Another parent insisted to me that their child was not to be taught Irish (compulsory subject) as, and I quote, "I don't give a fuck about that". They were quite aggressive about it, and I had to cut the meeting short as a result. I continued to teach Irish, and took a lot of petty joy in making sure every report home gave a very detailed and specific rundown of how they were getting on in it.

Oh, I could go on for years....

BlackAmericanoNoSugar · 31/07/2017 16:20

😂 at 'don't give a fuck about' Irish. A bit of me wishes that was enough to get DS out of it. He has ASD with maximum resource hours which could have been taken during Irish, plus he's not Irish so doesn't have to use it for points in the unlikely event that he goes to university and there's no chance that he'll be a teacher, politician or guard. And, most importantly, I genuinely think it's a total waste of time having spent my entire school career being taught it but still knowing practically nothing.

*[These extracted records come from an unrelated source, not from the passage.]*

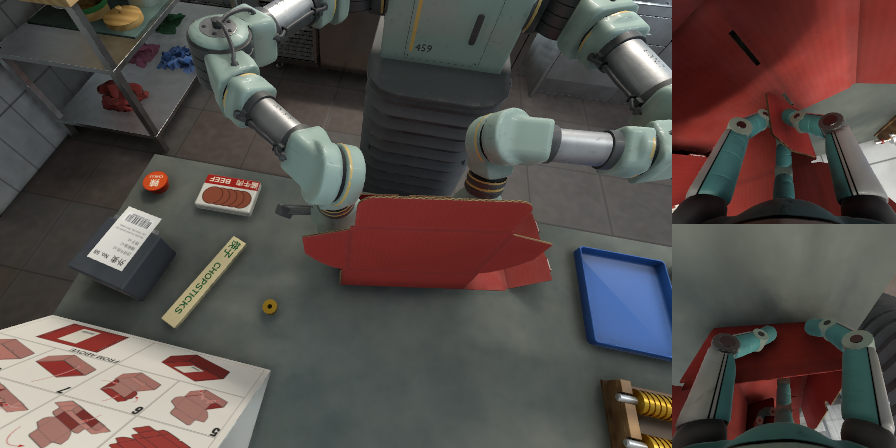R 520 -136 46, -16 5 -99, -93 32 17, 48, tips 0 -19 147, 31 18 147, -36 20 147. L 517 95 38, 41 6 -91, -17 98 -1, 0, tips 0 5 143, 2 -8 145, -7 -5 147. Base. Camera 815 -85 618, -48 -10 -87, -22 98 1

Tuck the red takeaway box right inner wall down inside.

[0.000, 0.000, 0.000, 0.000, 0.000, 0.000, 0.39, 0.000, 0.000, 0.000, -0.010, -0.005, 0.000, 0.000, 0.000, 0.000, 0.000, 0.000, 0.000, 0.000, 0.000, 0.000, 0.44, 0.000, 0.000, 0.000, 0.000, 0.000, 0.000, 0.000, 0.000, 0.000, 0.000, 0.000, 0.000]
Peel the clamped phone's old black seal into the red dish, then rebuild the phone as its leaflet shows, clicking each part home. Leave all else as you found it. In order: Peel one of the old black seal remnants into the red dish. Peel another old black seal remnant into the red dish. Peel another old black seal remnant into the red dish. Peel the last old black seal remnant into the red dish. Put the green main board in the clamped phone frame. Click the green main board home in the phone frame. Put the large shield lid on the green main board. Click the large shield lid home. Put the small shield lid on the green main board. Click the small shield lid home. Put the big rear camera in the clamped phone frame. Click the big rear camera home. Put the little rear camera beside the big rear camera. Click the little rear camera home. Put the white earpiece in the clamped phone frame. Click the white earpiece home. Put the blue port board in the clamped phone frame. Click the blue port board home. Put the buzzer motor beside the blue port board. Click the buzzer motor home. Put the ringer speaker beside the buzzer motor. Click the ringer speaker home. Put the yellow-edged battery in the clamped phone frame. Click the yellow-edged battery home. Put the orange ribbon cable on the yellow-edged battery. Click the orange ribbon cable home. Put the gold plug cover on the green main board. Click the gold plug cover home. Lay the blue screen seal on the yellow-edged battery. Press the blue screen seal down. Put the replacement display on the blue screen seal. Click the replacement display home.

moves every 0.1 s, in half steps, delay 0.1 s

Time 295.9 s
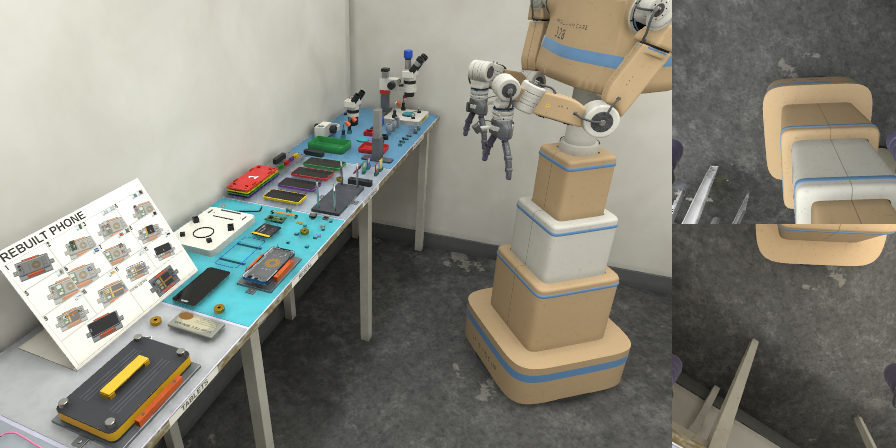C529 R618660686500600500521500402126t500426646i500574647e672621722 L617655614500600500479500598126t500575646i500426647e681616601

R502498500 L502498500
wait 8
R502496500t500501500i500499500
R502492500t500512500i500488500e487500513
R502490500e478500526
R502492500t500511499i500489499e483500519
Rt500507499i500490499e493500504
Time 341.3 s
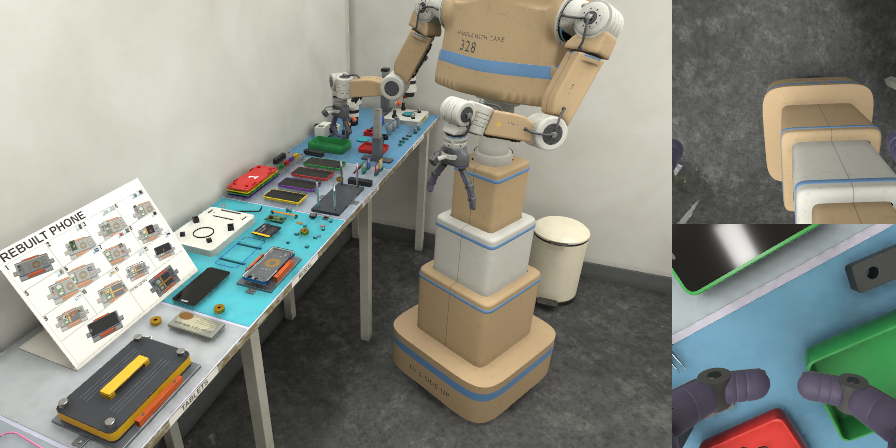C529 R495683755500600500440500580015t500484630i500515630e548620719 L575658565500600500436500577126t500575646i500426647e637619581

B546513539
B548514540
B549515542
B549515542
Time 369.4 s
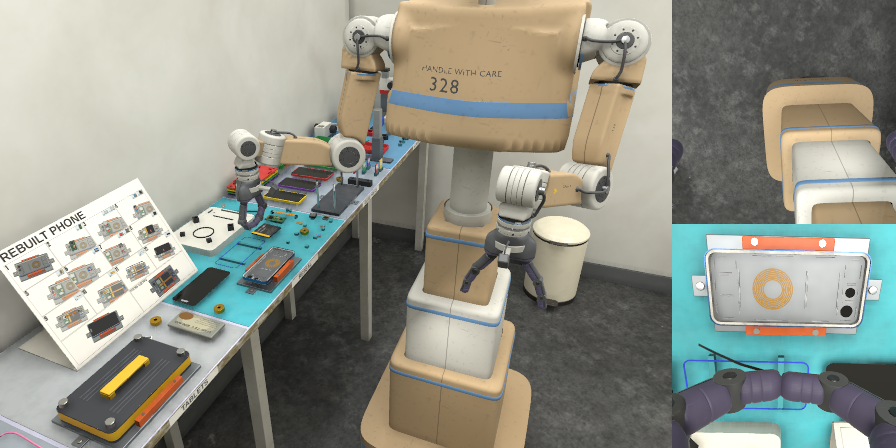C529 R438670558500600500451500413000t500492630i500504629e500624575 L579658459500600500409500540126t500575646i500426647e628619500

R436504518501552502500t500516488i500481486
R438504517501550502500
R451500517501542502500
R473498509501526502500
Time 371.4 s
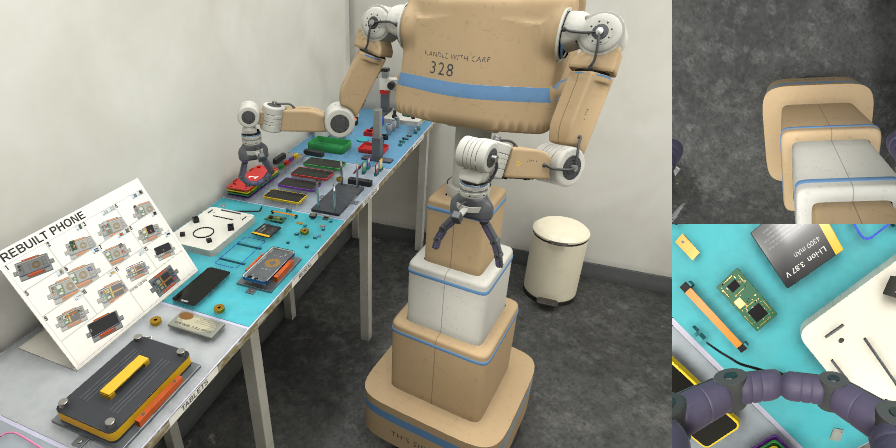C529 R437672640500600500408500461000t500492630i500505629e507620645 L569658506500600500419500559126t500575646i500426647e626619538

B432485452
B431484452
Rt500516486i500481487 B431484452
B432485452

Liadain · 31/07/2017 16:36

Oh, I'm very aware a lot of parents feel the same way. It was the aggressiveness and behaving like he could just click his fingers and have it dropped that got on my tits. He continued to be a... difficult character...right through that child's time in the school!

And having been a resource teacher, I had a lot of parents who wanted their exempted kids getting resource hours during Irish. I do see where they're coming from, but it's often not feasible.

Liadain · 31/07/2017 16:43

Oh, that's reminded me of another one - the parent who took their child on holiday in term time. It was over a month iirc.

The parents sent an email in for the resource teacher, asking when the child's missed resource hours would be made up, and that as she had a duty of care to their child it needed to be at a time that suited them, so after school or preferably the weekend...

The vast majority of parents are lovely, but Christ, there's some cracking stories out there.